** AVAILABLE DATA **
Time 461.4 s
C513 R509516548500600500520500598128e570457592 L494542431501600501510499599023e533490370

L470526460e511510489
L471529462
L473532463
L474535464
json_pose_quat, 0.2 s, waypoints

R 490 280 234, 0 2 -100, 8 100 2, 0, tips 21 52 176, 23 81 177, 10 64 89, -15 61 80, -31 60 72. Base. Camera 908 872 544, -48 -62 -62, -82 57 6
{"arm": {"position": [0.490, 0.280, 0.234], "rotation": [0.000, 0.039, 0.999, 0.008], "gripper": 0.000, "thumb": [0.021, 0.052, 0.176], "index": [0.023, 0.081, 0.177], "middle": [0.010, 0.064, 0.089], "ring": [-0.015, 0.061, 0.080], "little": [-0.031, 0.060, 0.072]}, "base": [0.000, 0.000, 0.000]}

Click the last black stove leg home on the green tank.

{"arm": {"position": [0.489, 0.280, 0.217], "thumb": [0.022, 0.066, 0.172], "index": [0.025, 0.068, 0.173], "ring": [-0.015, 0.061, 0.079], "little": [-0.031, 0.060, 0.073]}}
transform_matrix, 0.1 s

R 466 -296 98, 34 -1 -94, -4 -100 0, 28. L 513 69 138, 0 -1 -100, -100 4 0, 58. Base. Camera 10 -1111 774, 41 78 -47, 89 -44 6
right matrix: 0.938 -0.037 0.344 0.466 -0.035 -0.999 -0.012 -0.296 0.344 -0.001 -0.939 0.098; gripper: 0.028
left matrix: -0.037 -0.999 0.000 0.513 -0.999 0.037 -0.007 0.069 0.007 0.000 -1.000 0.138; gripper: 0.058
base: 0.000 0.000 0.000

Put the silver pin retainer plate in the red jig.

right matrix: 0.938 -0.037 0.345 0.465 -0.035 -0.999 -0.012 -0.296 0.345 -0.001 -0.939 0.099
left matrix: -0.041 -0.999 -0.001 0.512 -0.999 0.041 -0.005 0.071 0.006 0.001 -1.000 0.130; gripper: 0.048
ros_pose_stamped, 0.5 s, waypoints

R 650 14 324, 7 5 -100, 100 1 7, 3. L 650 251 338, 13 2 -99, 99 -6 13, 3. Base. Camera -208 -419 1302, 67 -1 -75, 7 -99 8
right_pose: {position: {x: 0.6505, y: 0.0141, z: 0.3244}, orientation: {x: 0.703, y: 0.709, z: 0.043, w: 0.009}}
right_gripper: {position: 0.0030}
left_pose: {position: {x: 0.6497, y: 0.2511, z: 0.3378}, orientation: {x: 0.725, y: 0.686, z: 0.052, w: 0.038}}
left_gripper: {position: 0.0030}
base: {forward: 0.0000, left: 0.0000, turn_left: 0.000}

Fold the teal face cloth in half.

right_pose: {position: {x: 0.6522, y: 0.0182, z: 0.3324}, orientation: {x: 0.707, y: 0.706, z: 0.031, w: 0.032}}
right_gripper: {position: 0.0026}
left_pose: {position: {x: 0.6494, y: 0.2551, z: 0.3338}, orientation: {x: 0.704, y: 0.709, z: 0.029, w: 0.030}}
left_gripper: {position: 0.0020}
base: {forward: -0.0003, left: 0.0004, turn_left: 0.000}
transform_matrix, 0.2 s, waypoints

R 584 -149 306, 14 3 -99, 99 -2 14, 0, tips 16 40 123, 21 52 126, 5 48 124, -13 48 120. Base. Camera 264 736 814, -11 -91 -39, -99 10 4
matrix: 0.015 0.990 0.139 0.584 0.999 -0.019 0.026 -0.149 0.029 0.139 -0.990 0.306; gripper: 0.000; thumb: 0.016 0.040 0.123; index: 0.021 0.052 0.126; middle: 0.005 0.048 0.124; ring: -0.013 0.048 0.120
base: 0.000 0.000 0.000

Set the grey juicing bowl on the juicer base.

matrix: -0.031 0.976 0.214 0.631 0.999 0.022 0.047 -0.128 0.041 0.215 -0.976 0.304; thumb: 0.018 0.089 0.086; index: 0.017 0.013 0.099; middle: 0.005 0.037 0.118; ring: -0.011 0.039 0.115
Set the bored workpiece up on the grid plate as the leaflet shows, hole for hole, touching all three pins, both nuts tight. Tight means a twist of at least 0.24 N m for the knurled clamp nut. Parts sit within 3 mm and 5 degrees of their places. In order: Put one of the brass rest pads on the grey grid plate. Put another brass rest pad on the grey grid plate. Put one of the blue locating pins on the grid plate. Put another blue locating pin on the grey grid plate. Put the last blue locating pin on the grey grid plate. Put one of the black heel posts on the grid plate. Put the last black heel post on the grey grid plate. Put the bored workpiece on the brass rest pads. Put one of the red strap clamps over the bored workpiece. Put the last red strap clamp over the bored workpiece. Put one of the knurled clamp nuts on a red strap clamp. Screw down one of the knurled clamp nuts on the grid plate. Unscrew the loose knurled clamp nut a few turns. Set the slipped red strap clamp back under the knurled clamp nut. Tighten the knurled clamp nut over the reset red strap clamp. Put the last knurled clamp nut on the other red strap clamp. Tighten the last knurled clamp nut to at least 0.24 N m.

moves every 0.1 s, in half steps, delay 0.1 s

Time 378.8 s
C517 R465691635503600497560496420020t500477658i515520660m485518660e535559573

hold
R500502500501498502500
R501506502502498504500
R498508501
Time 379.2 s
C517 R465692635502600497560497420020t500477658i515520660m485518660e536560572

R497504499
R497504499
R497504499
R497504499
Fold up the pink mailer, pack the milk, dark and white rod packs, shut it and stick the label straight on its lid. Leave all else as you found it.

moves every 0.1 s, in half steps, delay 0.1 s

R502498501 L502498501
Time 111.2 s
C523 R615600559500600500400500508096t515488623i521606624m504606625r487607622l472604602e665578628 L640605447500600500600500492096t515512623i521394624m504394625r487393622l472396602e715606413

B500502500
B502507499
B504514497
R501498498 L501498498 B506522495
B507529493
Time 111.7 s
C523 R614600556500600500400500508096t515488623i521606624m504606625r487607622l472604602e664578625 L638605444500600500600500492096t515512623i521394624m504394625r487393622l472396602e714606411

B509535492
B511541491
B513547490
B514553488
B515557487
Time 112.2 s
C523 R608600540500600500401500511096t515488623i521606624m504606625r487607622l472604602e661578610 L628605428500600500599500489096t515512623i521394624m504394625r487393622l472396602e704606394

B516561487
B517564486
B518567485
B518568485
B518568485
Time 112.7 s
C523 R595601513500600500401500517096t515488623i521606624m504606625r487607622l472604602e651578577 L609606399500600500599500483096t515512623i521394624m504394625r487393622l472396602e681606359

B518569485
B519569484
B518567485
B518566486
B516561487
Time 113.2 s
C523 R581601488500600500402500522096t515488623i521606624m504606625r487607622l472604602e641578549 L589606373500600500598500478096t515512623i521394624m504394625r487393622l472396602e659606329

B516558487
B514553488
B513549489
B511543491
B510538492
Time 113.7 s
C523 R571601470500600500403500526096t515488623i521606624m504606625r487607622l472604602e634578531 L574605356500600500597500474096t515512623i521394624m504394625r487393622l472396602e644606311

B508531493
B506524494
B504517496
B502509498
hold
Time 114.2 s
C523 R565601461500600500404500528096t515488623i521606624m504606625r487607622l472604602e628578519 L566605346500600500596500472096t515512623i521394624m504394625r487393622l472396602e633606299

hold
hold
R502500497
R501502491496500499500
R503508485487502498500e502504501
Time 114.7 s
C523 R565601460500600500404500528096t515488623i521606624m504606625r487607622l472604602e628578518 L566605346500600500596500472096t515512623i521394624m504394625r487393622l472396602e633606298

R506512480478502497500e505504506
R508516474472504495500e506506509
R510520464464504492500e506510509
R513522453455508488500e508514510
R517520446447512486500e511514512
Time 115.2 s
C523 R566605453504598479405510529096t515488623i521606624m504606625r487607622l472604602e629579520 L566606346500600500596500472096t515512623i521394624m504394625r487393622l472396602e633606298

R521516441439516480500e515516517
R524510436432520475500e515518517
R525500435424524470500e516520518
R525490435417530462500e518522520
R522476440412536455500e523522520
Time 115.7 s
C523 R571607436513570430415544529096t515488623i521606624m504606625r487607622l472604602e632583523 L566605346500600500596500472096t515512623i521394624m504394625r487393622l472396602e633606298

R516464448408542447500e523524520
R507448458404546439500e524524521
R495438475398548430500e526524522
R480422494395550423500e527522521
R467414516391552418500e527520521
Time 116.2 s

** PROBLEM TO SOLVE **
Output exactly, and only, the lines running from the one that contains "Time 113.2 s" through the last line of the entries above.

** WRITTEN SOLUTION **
Time 113.2 s
C523 R581601488500600500402500522096t515488623i521606624m504606625r487607622l472604602e641578549 L589606373500600500598500478096t515512623i521394624m504394625r487393622l472396602e659606329

B516558487
B514553488
B513549489
B511543491
B510538492
Time 113.7 s
C523 R571601470500600500403500526096t515488623i521606624m504606625r487607622l472604602e634578531 L574605356500600500597500474096t515512623i521394624m504394625r487393622l472396602e644606311

B508531493
B506524494
B504517496
B502509498
hold
Time 114.2 s
C523 R565601461500600500404500528096t515488623i521606624m504606625r487607622l472604602e628578519 L566605346500600500596500472096t515512623i521394624m504394625r487393622l472396602e633606299

hold
hold
R502500497
R501502491496500499500
R503508485487502498500e502504501
Time 114.7 s
C523 R565601460500600500404500528096t515488623i521606624m504606625r487607622l472604602e628578518 L566605346500600500596500472096t515512623i521394624m504394625r487393622l472396602e633606298

R506512480478502497500e505504506
R508516474472504495500e506506509
R510520464464504492500e506510509
R513522453455508488500e508514510
R517520446447512486500e511514512
Time 115.2 s
C523 R566605453504598479405510529096t515488623i521606624m504606625r487607622l472604602e629579520 L566606346500600500596500472096t515512623i521394624m504394625r487393622l472396602e633606298

R521516441439516480500e515516517
R524510436432520475500e515518517
R525500435424524470500e516520518
R525490435417530462500e518522520
R522476440412536455500e523522520
Time 115.7 s
C523 R571607436513570430415544529096t515488623i521606624m504606625r487607622l472604602e632583523 L566605346500600500596500472096t515512623i521394624m504394625r487393622l472396602e633606298

R516464448408542447500e523524520
R507448458404546439500e524524521
R495438475398548430500e526524522
R480422494395550423500e527522521
R467414516391552418500e527520521
Time 116.2 s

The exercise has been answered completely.